Google calculations for page speed was always a painful mystery for developers since they had to improve the score, and there was no explicit clue what was going on; but now with this incredible given insights you can boost the score if you play around with the hints. In this article I'm going to write about my personal experience and approach towards this interesting topic.
One of the most frequent hints you might face during improvement is avoiding FOIT which stands for flash of invisible text (FOIT).

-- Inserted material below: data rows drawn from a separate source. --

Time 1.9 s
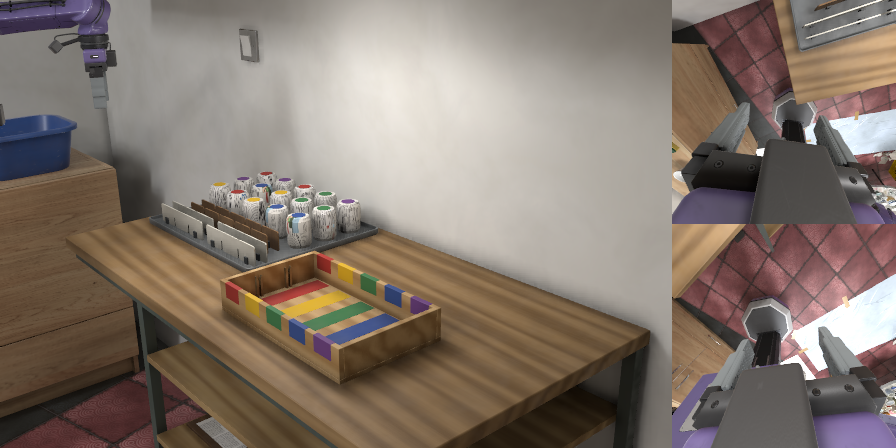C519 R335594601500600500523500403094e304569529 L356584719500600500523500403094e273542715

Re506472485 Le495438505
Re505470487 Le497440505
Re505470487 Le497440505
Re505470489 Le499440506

Most browsers will hide texts until the font is loaded completely. To avoid this we can ask browsers to use the system font while the custom font is being loaded and once the custome font is loaded, it will be replaced with the one initially used.

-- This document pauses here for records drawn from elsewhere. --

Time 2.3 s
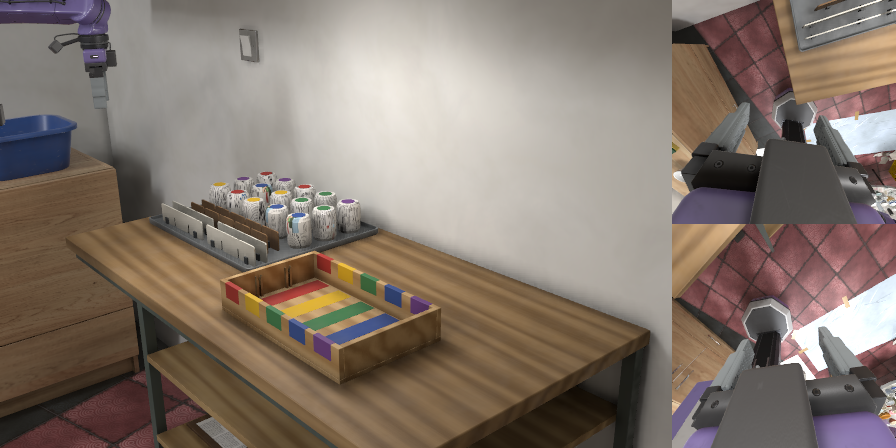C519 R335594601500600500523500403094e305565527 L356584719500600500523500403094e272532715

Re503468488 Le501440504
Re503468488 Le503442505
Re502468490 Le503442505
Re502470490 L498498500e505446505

Practically we should use font-display: swap
in the defined @font-face
style.
If you're usign google fonts, don't forget to add the &display=swap
parameter at the end of your Google Fonts URL:
<link href="https://fonts.googleapis.com/css?family=Roboto:400,700&display=swap" rel="stylesheet">
Google Analytics, Cookie Conset Manager and GTM are the most used render-blocking resources.

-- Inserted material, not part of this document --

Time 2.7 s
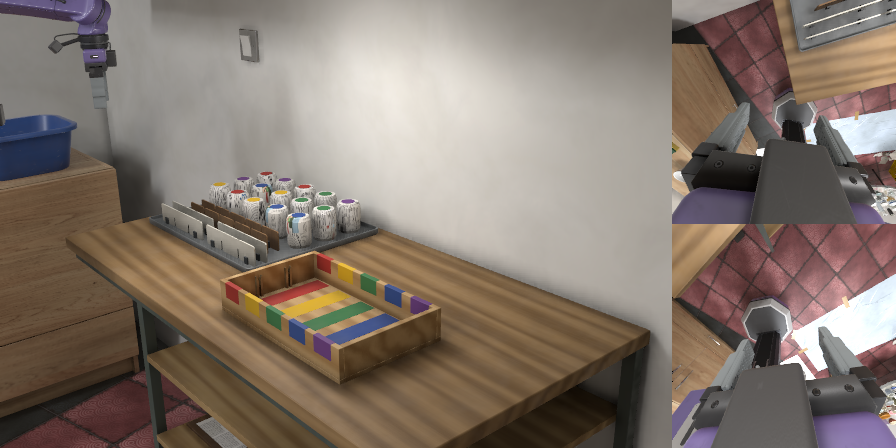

In my case what suprised me was the improvemnet I got after replacing hardcoded google analytics script tag with a tag defined in GTM.
So basically hardcoded tags in <head>
slowes down the page more in comparison to adding the same tags via GTM.
Here are some highlights to keep in mind:
My application was suffering from unused Js a lot, so I started applying stricter code split principles like using loadable-components
and React.lazy
.
Having the explicit dimentions lets browser calculate the aspect ratio for the image. In my case, while using next/image
component with the defined width
and height
I noticed the width and height are not explicitly added to the image tag but it turned out this is a bug from the lighthouse API and wont affect the calculation
We've heard a lot about lazyloading images, but don't forget that this really depends on the product.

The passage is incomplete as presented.